Clutter has picked up Omni’s storage business; Omni to focus on rentals

On the heels of Clutter announcing a large growth round of $200 million earlier this year, the storage startup is cleaning up the competitive field. TechCrunch has learned and confirmed that Clutter has purchased the storage business of erstwhile rival Omni.

Omni will remain an independent company, which will now instead focus on rentals of personal items. That business was originally built around renting out items that you had stored with Omni itself. In recent months, however, the company had been transitioning that model to one where you used local businesses as the hub for handing over or picking up rented items. (It’s also been dabbling in cryptocurrency, offering to pay users in XRP instead of cash for renting out items.)

The companies had been working on the acquisition for the past two months, and Ari Mir, CEO and co-founder of Clutter, told TechCrunch it closed today.

While we were writing this story, Omni also posted a short note announcing the deal. “This deal allows us to double down on our rentals business and focus 100 percent of our efforts on empowering everyone to access the items they need when they need them,” it notes.

Mir said the two are not discussing the financial terms of the acquisition, which will give Omni customers 90 days under their current plans before being offered alternatives from Clutter, or a free delivery of their items elsewhere.

That free delivery might be to a company that rents out those possessions — such as bikes or furniture — that owners are not currently using but still want to keep. That’s because unlike Omni, Clutter will not be offering those customers the option to rent out items through Clutter itself. It’s an area that Mir said the company does want to move into one day, but it’s focussing on expanding the storage business first.
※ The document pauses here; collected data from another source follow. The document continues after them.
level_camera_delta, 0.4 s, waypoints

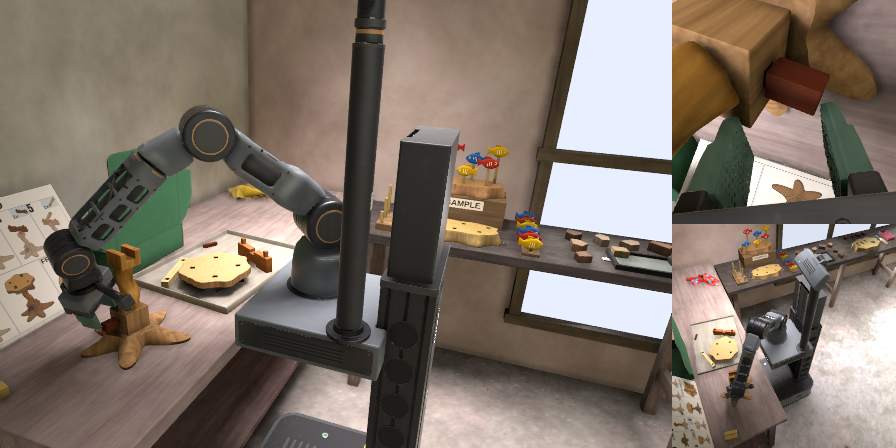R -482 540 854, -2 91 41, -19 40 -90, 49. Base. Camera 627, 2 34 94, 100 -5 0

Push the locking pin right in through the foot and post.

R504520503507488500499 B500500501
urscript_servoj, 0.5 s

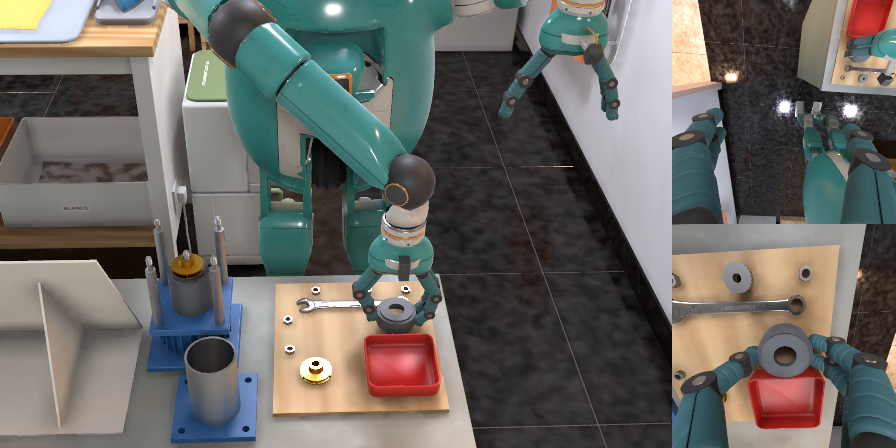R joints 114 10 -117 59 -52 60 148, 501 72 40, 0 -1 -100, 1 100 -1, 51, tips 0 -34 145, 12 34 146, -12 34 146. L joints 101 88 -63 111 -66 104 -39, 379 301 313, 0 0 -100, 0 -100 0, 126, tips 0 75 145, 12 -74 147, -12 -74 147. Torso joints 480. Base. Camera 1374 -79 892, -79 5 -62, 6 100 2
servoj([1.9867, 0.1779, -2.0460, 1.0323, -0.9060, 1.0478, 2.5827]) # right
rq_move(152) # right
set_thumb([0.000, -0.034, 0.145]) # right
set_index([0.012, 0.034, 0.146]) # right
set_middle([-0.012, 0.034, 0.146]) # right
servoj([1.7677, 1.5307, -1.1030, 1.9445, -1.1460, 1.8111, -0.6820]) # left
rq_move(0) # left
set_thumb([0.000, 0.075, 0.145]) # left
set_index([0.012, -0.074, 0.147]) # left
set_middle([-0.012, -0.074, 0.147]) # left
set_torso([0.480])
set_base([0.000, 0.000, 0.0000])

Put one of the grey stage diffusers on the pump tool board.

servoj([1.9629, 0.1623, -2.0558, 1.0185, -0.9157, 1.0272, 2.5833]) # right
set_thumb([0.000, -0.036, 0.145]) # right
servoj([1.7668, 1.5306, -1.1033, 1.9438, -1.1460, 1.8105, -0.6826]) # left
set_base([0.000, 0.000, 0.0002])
Clutter was last valued at around $600 million in its most recent deal, with backers including Softbank, Sequoia, Atomico and GV.  Omni has raised around $33 million.
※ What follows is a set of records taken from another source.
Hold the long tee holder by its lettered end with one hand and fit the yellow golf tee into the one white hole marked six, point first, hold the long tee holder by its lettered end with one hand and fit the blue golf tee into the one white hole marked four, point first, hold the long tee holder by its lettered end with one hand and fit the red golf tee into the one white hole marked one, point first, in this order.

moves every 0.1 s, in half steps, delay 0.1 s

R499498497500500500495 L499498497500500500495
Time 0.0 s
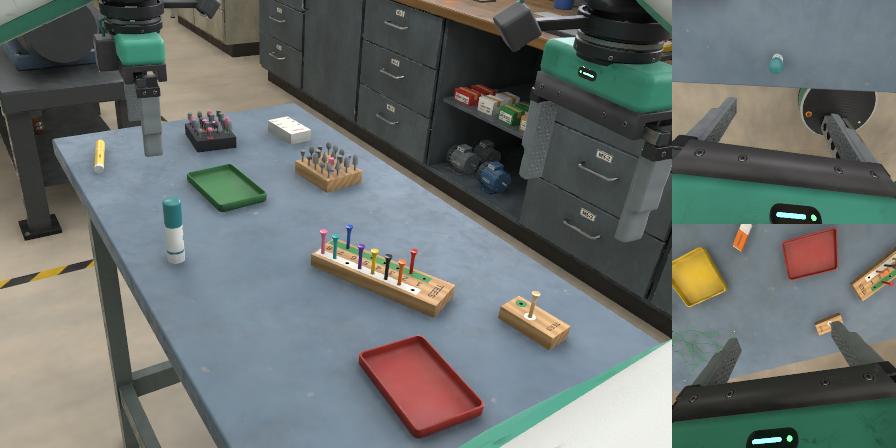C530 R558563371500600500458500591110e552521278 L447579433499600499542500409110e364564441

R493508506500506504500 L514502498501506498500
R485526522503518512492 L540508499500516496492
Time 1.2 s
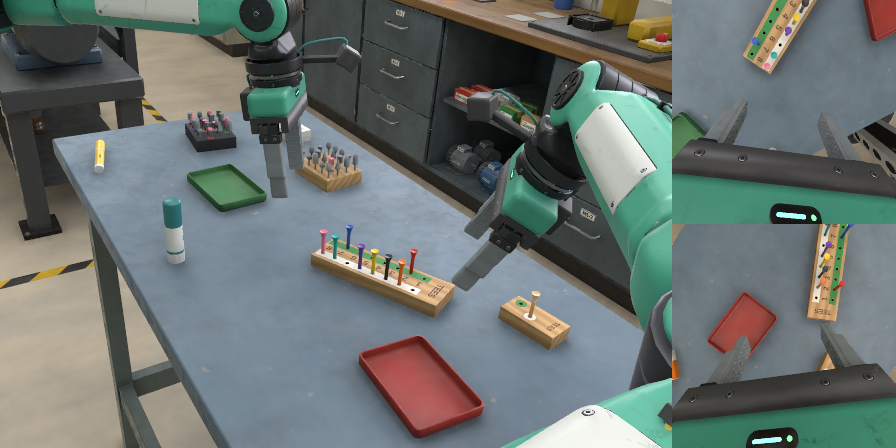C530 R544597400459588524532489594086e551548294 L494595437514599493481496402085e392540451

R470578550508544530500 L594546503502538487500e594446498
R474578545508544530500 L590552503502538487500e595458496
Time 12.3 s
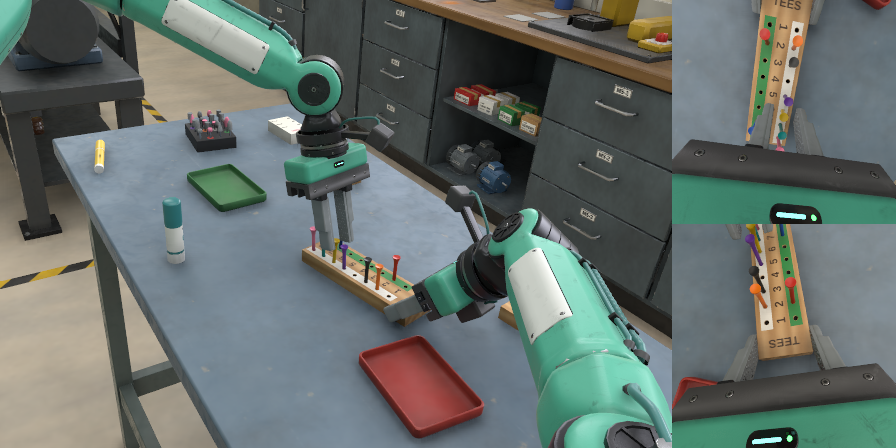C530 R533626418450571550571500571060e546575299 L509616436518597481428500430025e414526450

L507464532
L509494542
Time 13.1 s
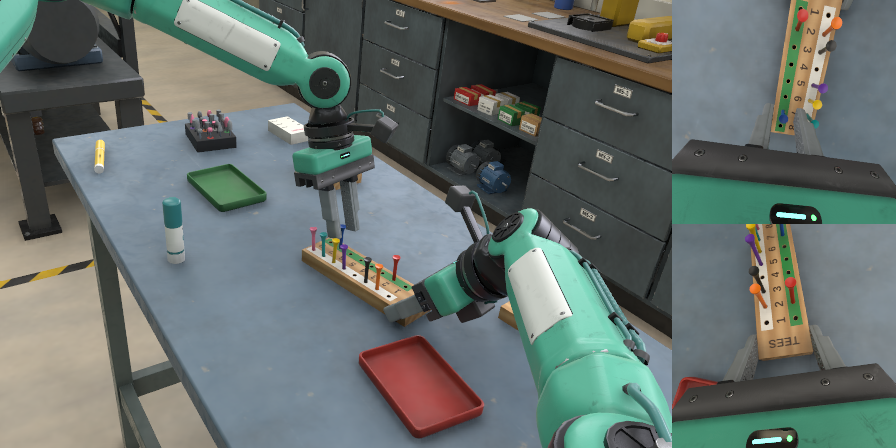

The acquisition and spinning out of the service underscores a wider shaking out of startups that had emerged over the last several years to disrupt the incumbent storage market.

Tapping into a changing tide of how we live today — smaller dwellings, and more movement especially for younger working people — many startups saw an opportunity to provide more flexible solutions to modern consumers built on the on-demand model.

For Clutter, Omni and a number of competitors, their target users are consumers based in urban areas who live in smaller spaces with less storage options; have the disposable income not only to buy stuff but to pay to keep it somewhere else; and likely already use of other app-based on-demand services for food, transport, work-space and so on, making them familiar and ready to work with startups offering the same services to manage their material possessions.

But as we have noted before, the business of storage on demand is nothing short of, well, cluttered.

The wide array of rivals include incumbents like Public Storage, U-Haul and other older businesses that offer services to clear away your possessions and/or store them in lockers. Newer startups still active in storage include MakeSpace, Livible, and Closetbox.

But there is now also a growing list of companies that have tried to build storage businesses, and have thrown in the towel. They include Trove (which was acquired by Nextdoor and has transferred its storage business to “trusted partners”), Handy (which was acquired by ANGI Home Services), and now Omni.

One of the reasons it’s been difficult to build startups in this space is because storage is a little bit like logistics: it requires scale for the economic and operational models to be more viable, and so if the business isn’t growing fast enough, it can be too hard to sustain it.

If some businesses haven’t been scaling fast enough, it seems that Clutter is emerging as a consolidator that has: in addition to buying Omni’s storage business, it had also acquired Handy’s storage business. (Mir described the two acquisitions as “very similar” in how they were structured.) Clutter had been offered Trove’s business as well, he added, but declined to take it.

“Our business has the capital and operational intensity of an Amazon,” Mir said. “We’re consumer-facing, but we also are building a big backend, complete with trucks and warehouses. It requires lots of capital and being good at operations. Not a lot of teams have the appetite for it. It’s incredibly challenging.”

The parallel with logistics is not one to be ignored. Like logistics, storage involves three key elements: the building of smart platforms to optimise the routing of goods, pricing of services and other features; the use of warehouses as start, middle and endpoints in the movement of goods, spaces where items can be both kept and moved; and a network of reliable people to operate the delivery and distribution aspects of the business.

From what we understand, the second of those — the physical storage spaces — is an area that Clutter will be looking to develop more in the coming months, with its next funding round likely to be structured to help it start to take on more property of its own to build out its operations.